You are correct that NuDB is a single purpose design, and so will always be faster. However SQLite configured into "I don't care about data loss" mode is pretty swift. "Painfully slow" is not a correct term to use except for its default data loss caring mode.
I felt when I reviewed NuDB's implementation some time ago that your implementation would be highly susceptible to data loss in a wide set of circumstances.
NuDB makes some assumptions about the underlying file system. In particular, that when a call to fsync() returns it is assured the data is reliably written. If these invariants are met there is no data loss.

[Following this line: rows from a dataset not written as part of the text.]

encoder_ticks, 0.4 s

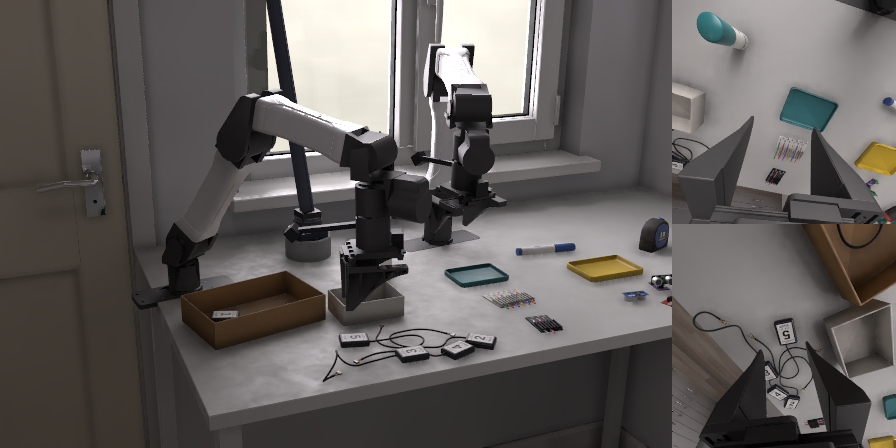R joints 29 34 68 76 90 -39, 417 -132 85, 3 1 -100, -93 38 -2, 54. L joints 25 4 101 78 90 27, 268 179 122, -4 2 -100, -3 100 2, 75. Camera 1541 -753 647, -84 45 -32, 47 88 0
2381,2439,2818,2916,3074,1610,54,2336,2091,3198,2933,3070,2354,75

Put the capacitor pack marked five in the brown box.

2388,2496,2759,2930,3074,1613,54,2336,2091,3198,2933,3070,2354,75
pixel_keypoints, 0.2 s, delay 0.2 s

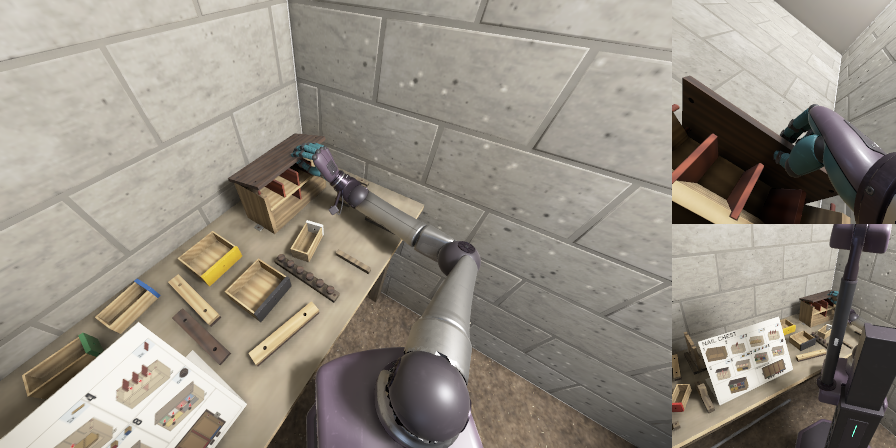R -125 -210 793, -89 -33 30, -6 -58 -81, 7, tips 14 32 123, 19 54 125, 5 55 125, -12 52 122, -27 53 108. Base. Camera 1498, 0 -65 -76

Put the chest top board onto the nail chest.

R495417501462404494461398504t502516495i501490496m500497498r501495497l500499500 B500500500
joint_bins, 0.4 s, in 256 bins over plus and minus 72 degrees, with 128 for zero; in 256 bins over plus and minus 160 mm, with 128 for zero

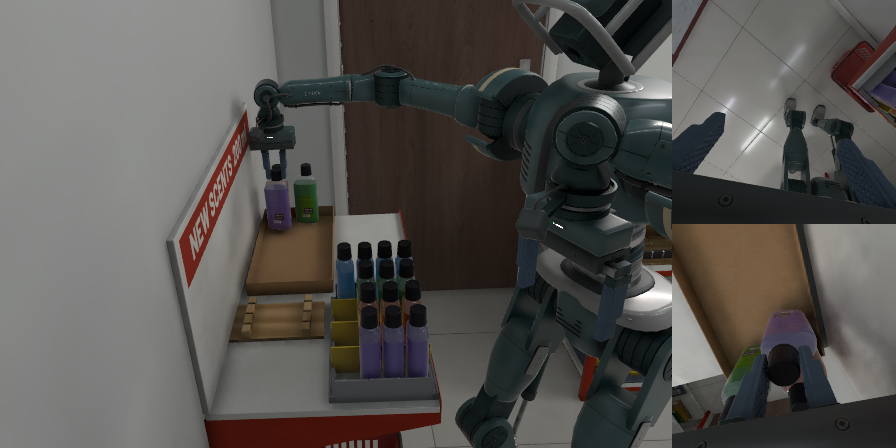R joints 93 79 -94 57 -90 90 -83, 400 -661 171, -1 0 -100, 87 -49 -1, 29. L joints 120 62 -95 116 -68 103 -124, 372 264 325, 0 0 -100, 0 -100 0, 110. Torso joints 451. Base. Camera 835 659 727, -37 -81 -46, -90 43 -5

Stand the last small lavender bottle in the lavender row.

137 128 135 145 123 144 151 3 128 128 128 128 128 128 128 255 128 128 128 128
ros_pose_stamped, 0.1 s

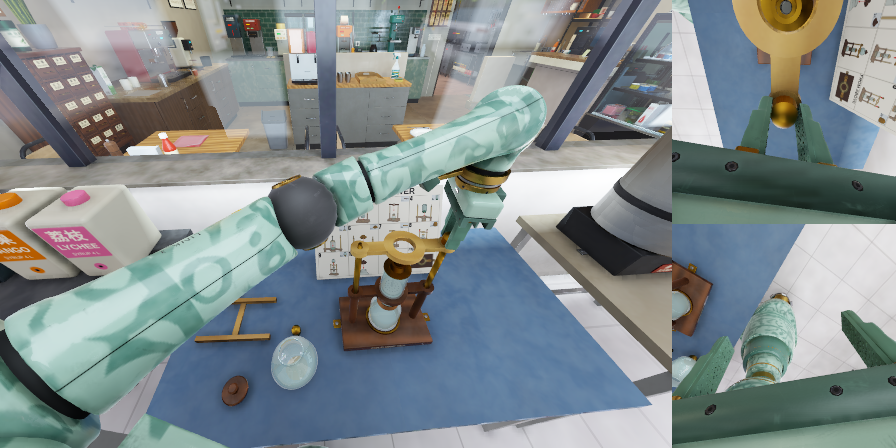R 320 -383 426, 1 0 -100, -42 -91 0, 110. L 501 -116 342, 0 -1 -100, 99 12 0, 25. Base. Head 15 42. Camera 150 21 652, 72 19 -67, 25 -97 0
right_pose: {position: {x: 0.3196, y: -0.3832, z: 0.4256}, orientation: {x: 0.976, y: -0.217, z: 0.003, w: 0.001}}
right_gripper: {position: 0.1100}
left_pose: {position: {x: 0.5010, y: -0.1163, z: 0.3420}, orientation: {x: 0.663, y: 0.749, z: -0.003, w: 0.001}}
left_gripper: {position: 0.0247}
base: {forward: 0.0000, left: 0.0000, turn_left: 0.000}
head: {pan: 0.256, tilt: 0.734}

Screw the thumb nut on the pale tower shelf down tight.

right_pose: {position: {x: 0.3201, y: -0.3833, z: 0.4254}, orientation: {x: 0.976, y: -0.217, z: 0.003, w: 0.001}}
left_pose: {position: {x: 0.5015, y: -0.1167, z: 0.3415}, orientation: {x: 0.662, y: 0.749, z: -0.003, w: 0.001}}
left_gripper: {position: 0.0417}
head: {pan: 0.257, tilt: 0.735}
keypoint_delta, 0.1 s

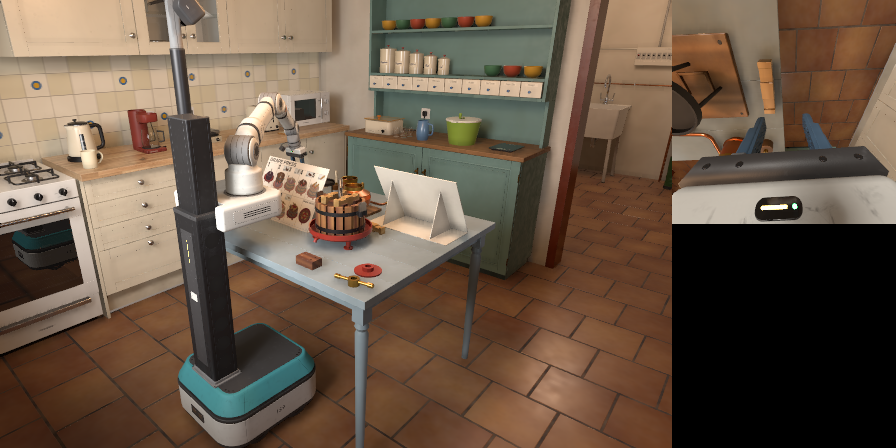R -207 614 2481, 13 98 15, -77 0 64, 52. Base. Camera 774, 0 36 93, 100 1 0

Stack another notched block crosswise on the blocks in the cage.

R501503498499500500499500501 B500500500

In fact, one of NuDB's unit tests exhaustively verifies that the database recovery process performs correctly after an I/O failure. The unit test works by instantiating a database with a custom File template parameter. This custom file implementation simulates an I/O failure on the Nth operation. The test runs with N=1 to failure, then increments N, and re-runs the test until there are no failures. At each iteration, the test verifies that the database recover process left the database in a consistent state. You can see this code here: https://github.com/vinniefalco/NuDB/blob/master/test/recover.cpp#L125
I don't doubt that you think this database is vulnerable to data loss under some condition. However, I would appreciate specifics so that I can verify under what conditions your claim is correct, or if it is correct at all.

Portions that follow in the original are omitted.